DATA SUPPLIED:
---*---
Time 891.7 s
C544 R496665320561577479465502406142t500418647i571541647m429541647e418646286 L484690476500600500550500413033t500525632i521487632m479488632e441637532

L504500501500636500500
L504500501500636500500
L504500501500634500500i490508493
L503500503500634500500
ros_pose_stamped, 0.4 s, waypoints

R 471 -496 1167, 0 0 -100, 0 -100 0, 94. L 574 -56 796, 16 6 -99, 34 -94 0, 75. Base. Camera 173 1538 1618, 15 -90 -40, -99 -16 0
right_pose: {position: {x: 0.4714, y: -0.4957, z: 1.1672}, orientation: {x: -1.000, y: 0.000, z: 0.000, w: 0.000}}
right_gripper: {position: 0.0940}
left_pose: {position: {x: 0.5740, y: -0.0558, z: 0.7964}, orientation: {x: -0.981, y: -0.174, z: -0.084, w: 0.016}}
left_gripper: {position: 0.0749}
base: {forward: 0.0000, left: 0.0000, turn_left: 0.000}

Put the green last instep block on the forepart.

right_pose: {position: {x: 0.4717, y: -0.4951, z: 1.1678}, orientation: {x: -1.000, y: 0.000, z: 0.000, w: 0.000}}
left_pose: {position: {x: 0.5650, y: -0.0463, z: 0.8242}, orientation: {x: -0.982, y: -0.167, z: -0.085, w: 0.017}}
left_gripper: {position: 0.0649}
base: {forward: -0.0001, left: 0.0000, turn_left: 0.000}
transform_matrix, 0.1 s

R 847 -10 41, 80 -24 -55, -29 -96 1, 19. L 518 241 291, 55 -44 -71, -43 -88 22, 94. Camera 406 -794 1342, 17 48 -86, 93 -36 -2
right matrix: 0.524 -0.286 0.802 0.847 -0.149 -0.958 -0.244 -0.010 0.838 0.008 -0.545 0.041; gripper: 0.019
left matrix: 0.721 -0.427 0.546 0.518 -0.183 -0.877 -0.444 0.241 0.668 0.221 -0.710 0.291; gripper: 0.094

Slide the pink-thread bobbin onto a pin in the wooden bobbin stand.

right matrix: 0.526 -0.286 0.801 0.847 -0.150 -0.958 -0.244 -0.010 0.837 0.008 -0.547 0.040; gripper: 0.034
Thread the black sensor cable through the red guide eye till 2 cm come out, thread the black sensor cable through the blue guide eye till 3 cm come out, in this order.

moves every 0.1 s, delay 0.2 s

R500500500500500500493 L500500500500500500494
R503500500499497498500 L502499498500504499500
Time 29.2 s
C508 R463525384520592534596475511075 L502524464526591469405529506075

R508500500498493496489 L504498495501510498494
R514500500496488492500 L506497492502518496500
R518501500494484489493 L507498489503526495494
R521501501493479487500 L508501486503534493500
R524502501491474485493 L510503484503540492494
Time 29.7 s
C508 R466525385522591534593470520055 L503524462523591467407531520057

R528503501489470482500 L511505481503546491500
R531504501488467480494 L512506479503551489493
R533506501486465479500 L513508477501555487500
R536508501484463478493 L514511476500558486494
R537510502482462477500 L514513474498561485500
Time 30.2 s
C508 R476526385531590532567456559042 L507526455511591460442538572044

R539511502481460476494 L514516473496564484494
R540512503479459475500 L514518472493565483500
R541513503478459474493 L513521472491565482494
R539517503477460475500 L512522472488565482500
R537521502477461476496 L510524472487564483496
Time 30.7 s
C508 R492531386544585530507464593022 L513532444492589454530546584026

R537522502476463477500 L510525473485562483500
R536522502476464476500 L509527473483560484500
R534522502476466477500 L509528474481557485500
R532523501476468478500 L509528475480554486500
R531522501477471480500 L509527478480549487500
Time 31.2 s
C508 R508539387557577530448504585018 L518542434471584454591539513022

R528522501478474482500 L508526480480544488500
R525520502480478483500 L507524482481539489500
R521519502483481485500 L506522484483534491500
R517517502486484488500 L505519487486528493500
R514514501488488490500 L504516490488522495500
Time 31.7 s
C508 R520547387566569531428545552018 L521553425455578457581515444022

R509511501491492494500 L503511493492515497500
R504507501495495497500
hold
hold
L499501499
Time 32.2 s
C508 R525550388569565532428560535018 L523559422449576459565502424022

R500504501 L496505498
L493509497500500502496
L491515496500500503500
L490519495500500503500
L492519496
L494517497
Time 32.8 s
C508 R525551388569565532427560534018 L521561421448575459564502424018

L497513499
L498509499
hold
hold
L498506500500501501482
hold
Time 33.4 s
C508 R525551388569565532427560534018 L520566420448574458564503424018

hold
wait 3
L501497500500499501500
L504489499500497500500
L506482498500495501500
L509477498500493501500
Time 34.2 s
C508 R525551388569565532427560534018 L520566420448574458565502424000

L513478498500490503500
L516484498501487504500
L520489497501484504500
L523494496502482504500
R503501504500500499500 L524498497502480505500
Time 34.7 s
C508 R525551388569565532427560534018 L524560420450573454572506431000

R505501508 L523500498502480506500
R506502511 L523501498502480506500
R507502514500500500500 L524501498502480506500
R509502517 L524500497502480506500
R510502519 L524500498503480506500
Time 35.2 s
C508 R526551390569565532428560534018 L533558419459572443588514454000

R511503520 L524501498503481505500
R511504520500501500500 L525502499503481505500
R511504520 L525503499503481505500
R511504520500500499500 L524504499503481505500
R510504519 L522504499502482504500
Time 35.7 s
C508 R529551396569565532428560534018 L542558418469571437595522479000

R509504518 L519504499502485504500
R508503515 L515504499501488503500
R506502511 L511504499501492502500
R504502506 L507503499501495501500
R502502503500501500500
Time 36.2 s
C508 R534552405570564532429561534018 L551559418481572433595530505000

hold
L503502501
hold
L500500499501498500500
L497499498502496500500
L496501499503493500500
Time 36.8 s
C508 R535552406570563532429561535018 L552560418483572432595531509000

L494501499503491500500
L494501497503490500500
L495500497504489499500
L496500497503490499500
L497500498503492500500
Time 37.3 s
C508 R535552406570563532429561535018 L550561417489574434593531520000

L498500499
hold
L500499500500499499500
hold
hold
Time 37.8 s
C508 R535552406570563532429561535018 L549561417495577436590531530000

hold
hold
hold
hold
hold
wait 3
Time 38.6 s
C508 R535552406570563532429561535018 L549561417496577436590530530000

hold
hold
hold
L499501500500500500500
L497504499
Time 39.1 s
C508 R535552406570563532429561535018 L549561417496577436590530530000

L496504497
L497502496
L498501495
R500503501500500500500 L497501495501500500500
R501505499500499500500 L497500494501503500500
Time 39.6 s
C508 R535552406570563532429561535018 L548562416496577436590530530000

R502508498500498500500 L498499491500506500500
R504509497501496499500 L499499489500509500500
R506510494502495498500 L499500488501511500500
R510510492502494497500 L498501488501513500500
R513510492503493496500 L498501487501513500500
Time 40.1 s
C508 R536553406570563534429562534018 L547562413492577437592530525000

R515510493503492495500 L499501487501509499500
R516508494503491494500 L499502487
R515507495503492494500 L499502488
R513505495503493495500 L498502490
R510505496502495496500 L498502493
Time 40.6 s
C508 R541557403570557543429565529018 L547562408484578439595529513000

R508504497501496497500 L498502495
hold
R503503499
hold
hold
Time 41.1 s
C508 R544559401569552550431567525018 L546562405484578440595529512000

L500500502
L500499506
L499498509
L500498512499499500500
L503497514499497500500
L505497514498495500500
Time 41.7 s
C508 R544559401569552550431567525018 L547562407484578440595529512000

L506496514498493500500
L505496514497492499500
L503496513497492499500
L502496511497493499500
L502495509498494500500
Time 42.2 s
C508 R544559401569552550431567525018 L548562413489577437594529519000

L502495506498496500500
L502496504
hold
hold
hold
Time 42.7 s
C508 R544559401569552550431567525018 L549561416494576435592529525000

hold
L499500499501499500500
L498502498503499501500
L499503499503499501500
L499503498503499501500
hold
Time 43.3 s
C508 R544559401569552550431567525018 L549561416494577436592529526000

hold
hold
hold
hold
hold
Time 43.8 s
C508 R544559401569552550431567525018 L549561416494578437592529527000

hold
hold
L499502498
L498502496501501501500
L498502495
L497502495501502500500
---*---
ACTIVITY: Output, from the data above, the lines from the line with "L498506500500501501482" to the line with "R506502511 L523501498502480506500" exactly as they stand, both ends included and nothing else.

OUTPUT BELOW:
L498506500500501501482
hold
Time 33.4 s
C508 R525551388569565532427560534018 L520566420448574458564503424018

hold
wait 3
L501497500500499501500
L504489499500497500500
L506482498500495501500
L509477498500493501500
Time 34.2 s
C508 R525551388569565532427560534018 L520566420448574458565502424000

L513478498500490503500
L516484498501487504500
L520489497501484504500
L523494496502482504500
R503501504500500499500 L524498497502480505500
Time 34.7 s
C508 R525551388569565532427560534018 L524560420450573454572506431000

R505501508 L523500498502480506500
R506502511 L523501498502480506500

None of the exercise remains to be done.